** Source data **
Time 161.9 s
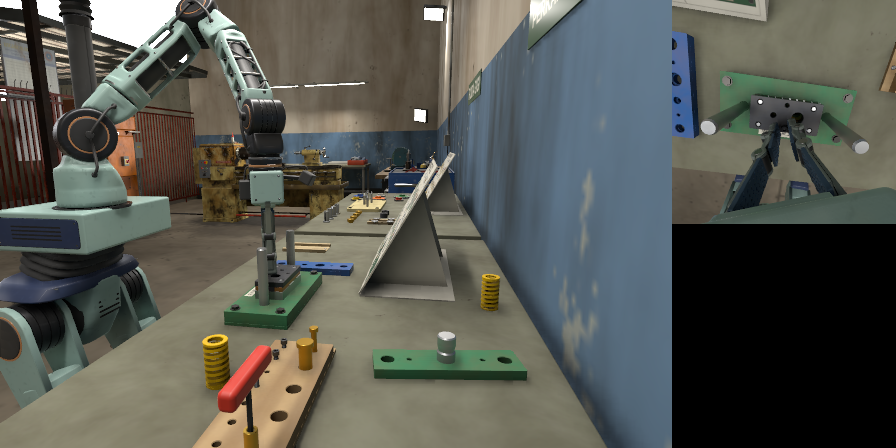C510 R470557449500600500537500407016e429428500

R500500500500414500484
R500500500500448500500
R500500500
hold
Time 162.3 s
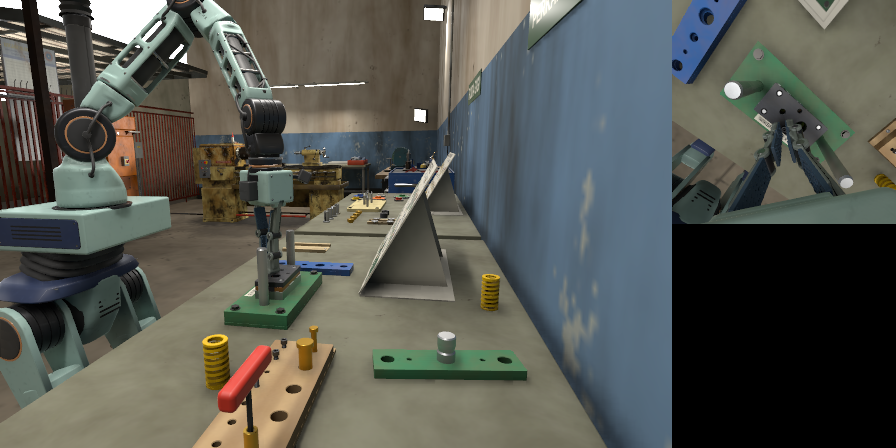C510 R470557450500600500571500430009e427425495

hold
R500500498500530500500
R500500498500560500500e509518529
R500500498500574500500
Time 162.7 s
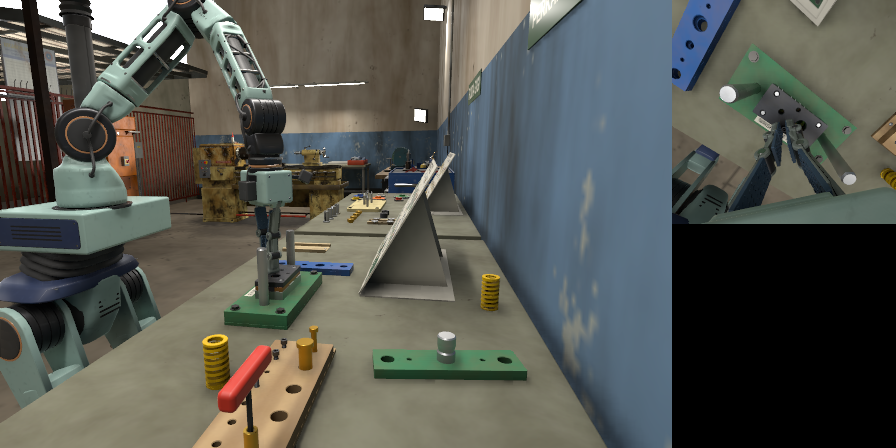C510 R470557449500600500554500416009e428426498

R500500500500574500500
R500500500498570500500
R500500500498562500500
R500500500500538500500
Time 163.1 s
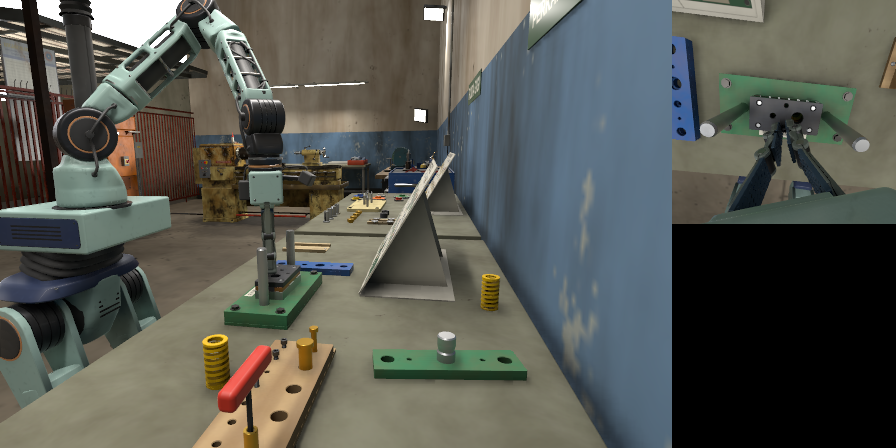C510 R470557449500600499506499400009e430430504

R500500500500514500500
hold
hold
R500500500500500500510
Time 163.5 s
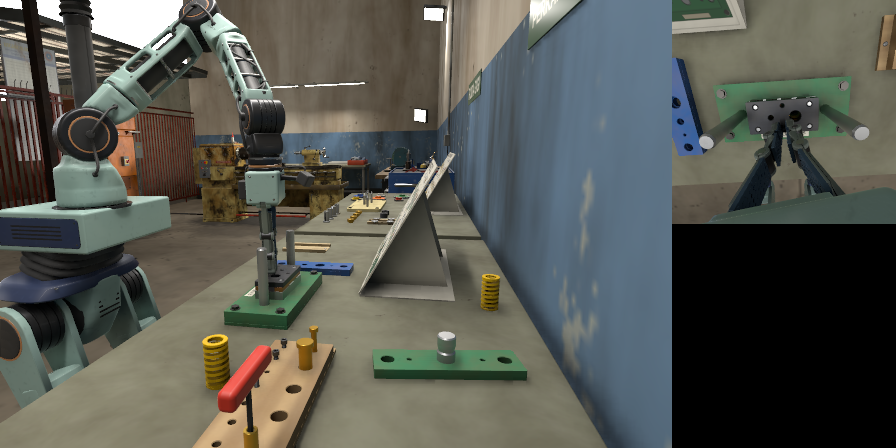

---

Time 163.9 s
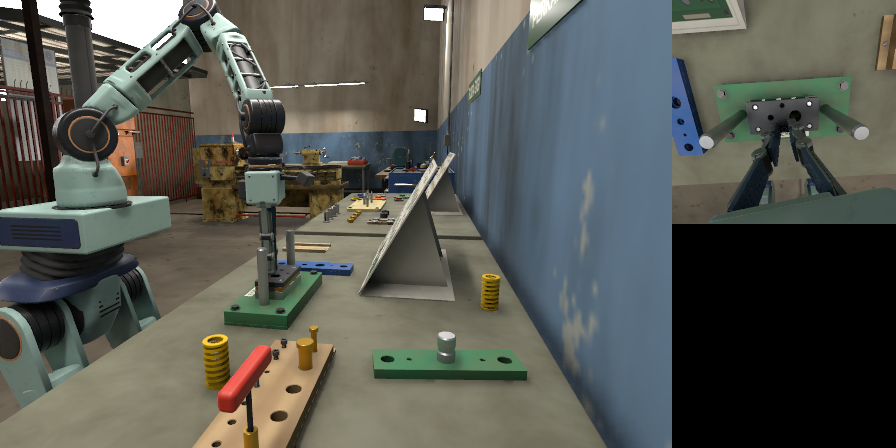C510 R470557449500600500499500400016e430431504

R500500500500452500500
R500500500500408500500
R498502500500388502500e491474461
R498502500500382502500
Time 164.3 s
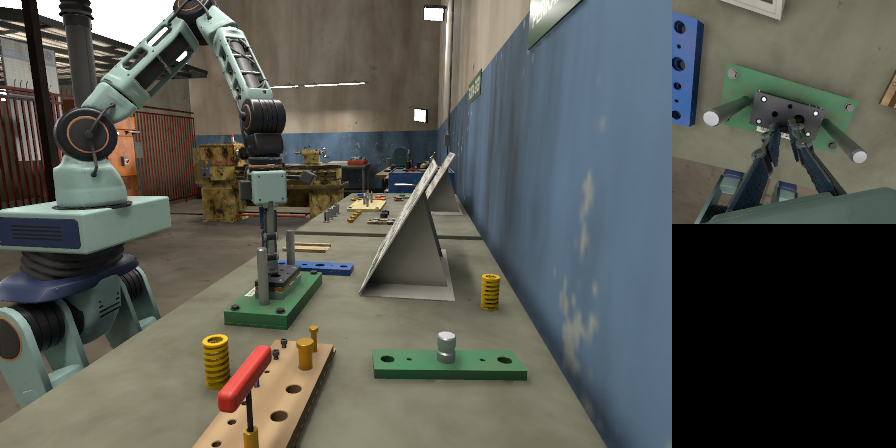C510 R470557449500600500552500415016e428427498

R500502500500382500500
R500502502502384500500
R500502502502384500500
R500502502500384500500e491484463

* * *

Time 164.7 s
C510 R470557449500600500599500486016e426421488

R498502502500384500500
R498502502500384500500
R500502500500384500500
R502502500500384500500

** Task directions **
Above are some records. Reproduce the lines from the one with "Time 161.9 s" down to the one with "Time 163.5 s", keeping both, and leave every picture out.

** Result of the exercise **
Time 161.9 s
C510 R470557449500600500537500407016e429428500

R500500500500414500484
R500500500500448500500
R500500500
hold
Time 162.3 s
C510 R470557450500600500571500430009e427425495

hold
R500500498500530500500
R500500498500560500500e509518529
R500500498500574500500
Time 162.7 s
C510 R470557449500600500554500416009e428426498

R500500500500574500500
R500500500498570500500
R500500500498562500500
R500500500500538500500
Time 163.1 s
C510 R470557449500600499506499400009e430430504

R500500500500514500500
hold
hold
R500500500500500500510
Time 163.5 s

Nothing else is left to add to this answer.